Clough building plans finalized for construction

After about ten years of planning, the G. Wayne Clough Undergraduate Learning Commons is finally going to be built. Actual construction will start this fall, and Tech administrators and planners hope the Commons will be completed by Fall 2010.

The building will be located next to the library in the place of the old textiles building and parking lot next to Skiles. Not only will the building be located near the library, but also the two will be connected as one similarly purposed learning space.

“The building will be the academic counterpart to the Student Center. It should be a place where students can go to have all their academic needs fulfilled.… Not only will resources be available to students there, but it should push learning to new heights,” said Brandon Kearse, chair of the student committee that is helping with the plans for the building.

Inside the building, all academic resources will be housed to make them easier for students to access. Tutoring centers, OIT, undergraduate studies advisement, and the Center for the Enhancement of Teaching and Learning (CETL) will be dispersed throughout the building.
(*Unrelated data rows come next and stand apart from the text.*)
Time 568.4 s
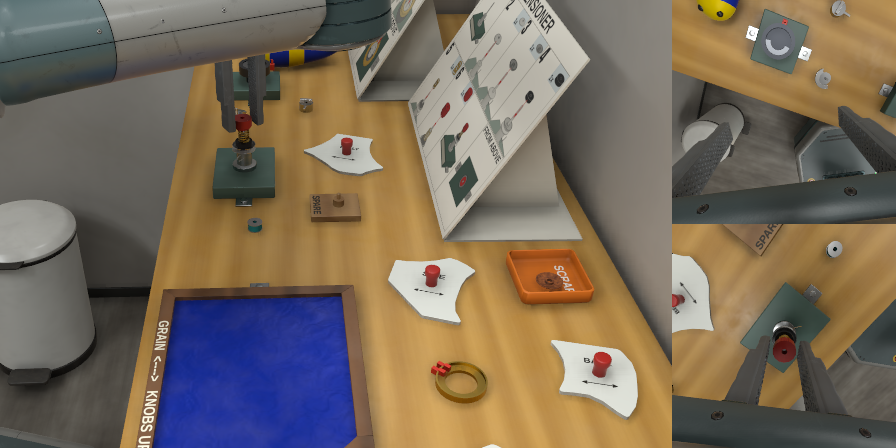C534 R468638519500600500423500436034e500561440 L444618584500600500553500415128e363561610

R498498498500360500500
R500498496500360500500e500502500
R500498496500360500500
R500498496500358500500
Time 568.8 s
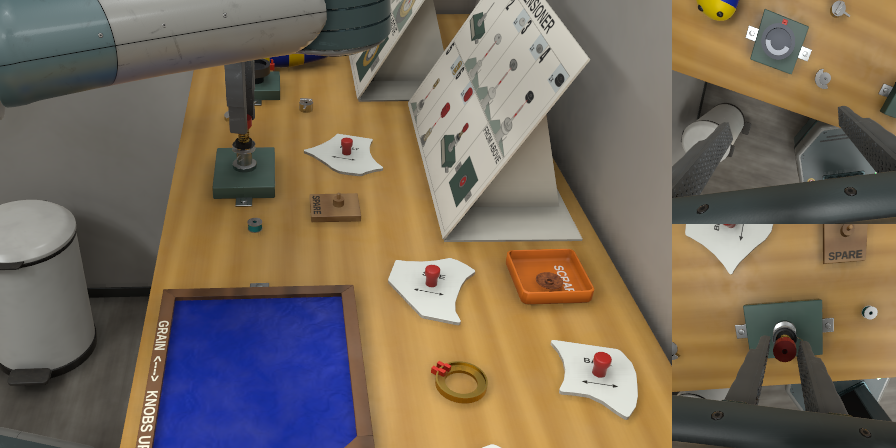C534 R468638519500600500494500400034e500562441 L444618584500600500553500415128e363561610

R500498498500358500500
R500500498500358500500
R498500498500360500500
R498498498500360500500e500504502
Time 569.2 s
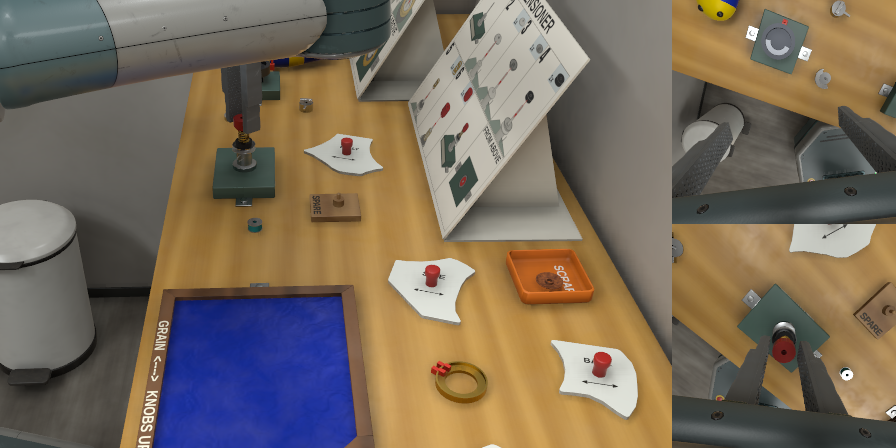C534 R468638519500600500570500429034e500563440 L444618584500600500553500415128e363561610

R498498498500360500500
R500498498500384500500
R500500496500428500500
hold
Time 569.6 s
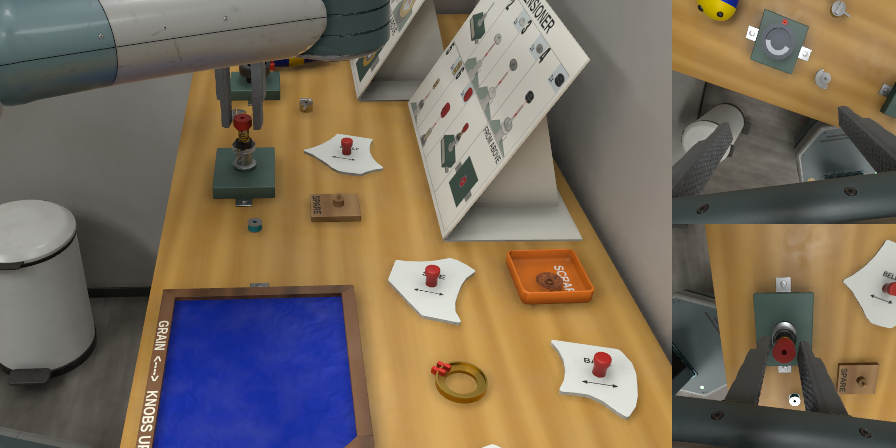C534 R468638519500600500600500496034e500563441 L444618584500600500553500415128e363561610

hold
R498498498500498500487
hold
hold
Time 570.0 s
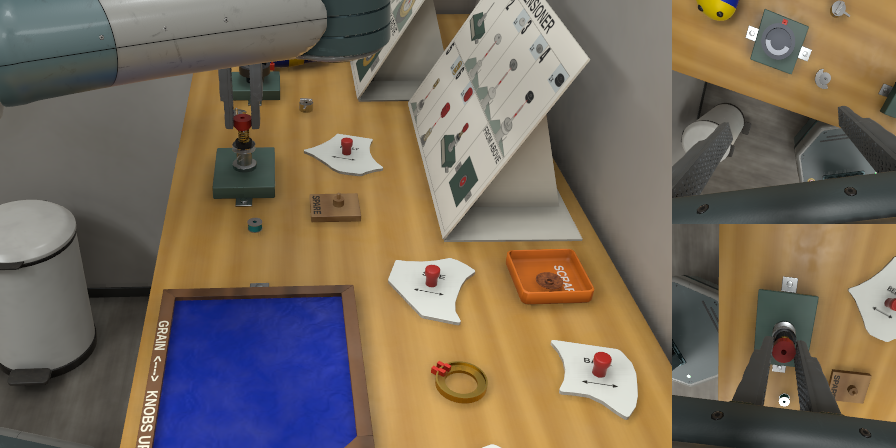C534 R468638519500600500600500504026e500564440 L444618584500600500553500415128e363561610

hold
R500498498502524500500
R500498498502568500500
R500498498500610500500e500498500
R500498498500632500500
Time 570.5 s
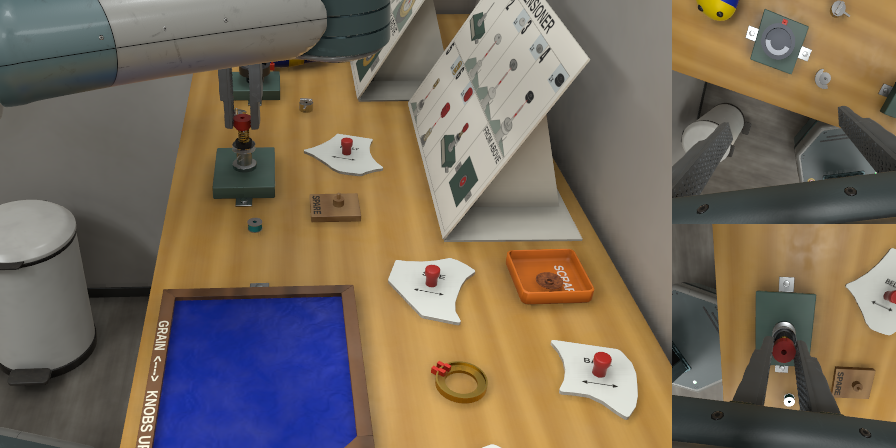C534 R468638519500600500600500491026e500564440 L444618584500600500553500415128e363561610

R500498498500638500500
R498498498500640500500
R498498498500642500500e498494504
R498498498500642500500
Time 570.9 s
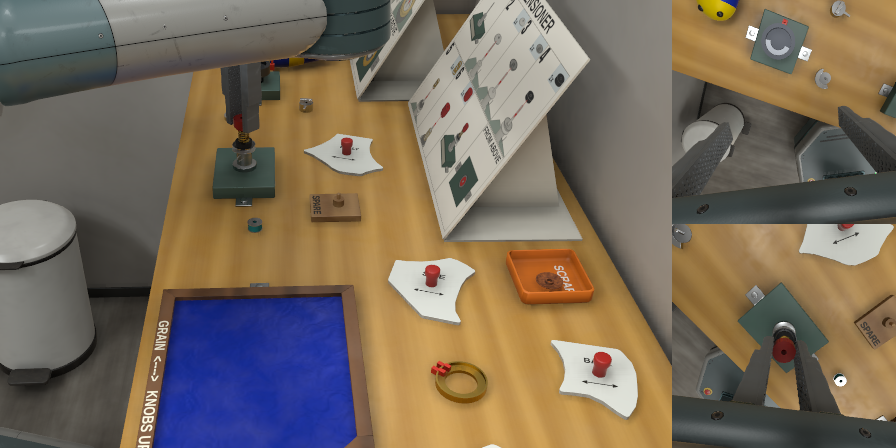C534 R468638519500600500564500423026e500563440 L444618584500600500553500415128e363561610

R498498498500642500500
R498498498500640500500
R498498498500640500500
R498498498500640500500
A new communication center will also be added, where students can get help writing papers, speeches and presentations. A concierge desk will be located on the main floor to help students find any resource that they need. Also on the floors containing academic resources will be various classrooms and breakout rooms that students will be able to reserve at night for study groups or team meetings.
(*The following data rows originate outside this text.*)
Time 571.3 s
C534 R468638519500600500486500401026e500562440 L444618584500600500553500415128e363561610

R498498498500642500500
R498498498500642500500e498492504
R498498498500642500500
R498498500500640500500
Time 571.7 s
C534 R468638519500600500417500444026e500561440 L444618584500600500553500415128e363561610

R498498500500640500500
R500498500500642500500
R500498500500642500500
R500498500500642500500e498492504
Two 300-person lecture halls will be on the bottom floor of the building, which will be the largest lecture halls on campus. The lecture halls will have real, movable chairs and full tables.

“This will allow a student to sit forward and listen during a lecture and then the professor can tell them to break into small groups and students can simply turn around to use the table behind them,” said Anderson Smith, senior vice provost of academic affairs.
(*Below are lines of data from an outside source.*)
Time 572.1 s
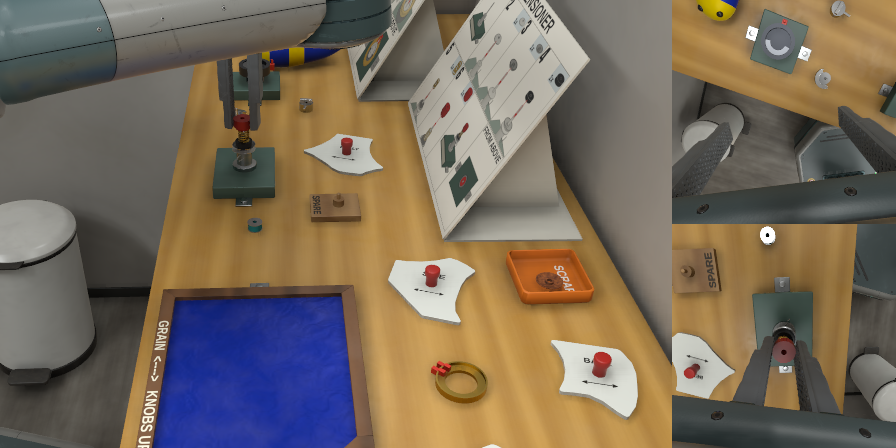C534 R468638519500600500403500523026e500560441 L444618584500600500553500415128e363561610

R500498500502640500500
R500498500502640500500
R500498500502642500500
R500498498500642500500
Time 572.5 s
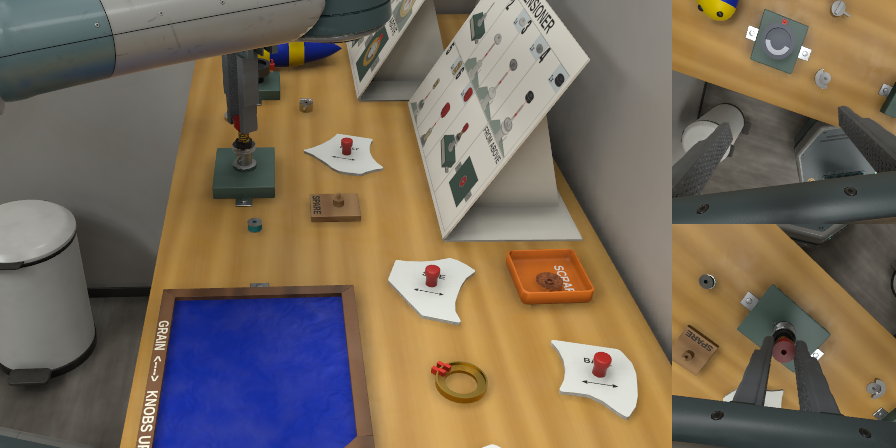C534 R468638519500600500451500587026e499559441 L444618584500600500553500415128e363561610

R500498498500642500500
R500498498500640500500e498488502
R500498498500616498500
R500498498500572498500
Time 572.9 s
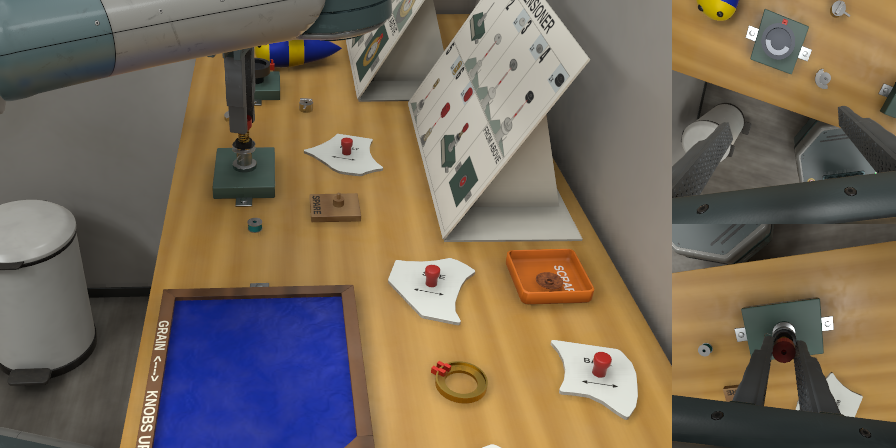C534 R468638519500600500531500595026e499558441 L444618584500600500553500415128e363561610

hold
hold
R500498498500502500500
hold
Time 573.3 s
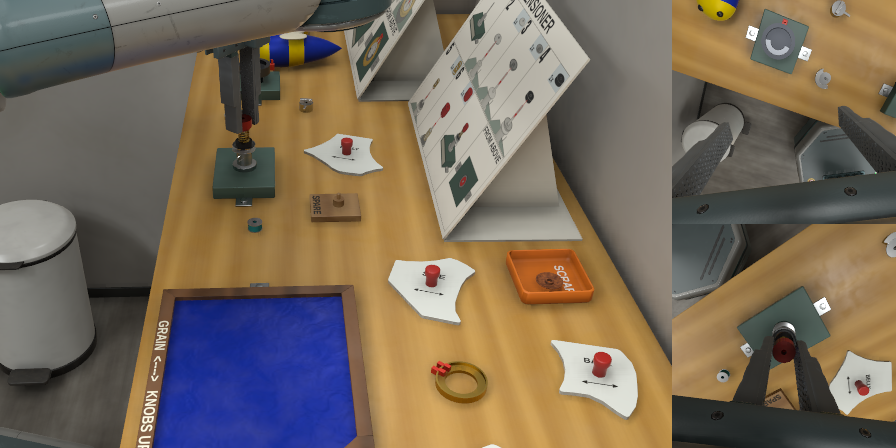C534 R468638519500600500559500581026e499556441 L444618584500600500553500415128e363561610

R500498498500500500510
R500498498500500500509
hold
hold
The rest of the building will be filled with various labs. All first- and second-year science labs will be located within the Clough Learning Commons.

The labs will promote hands on learning and a better use of classroom space. The labs will be mostly clumped by discipline, but some will be specified as interdisciplinary learning labs.

The hope is that since all freshmen and sophomores will have science labs centralized within the building, that the students will use the resources found there too, and come to consider the building “their academic home,” according to Smith.

The building is proposed to be composed of two parts that will be linked by a glass atrium with connecting crosswalks.

“The atrium will allow students to look out and see anything that is going on in the building. We hope that this will promote not only interest in perhaps other disciplines, but unique learning,” Smith said.

This idea of unique learning is the theme of the buildings, and is being incorporated to the buildings. Such new ideas as green roofs (gardens located on the tiers of the buildings) being accessible on every science floor or wireless software access in classrooms are in the core of the plans.

Many of the building’s plans were a part of Clough’s vision and master plan for campus.

“He made it be a primarily state-funded building, and really pushed plans forward. It’s due to his efforts that we can start building this fall,” said Nick Wellkamp, undergraduate student body president.

The building is being named in Clough’s honor for both his work in bringing the Learning Commons into a reality and his dedication to Tech as a whole during his tenure here.

The new Learning Commons will bring Tech one step forward in the master plan for campus.

“This building will be one of the central features of Tech in the future,” said Wellkamp. “It is a testament to the impact Clough made on campus… and to the direction of Tech for the future.”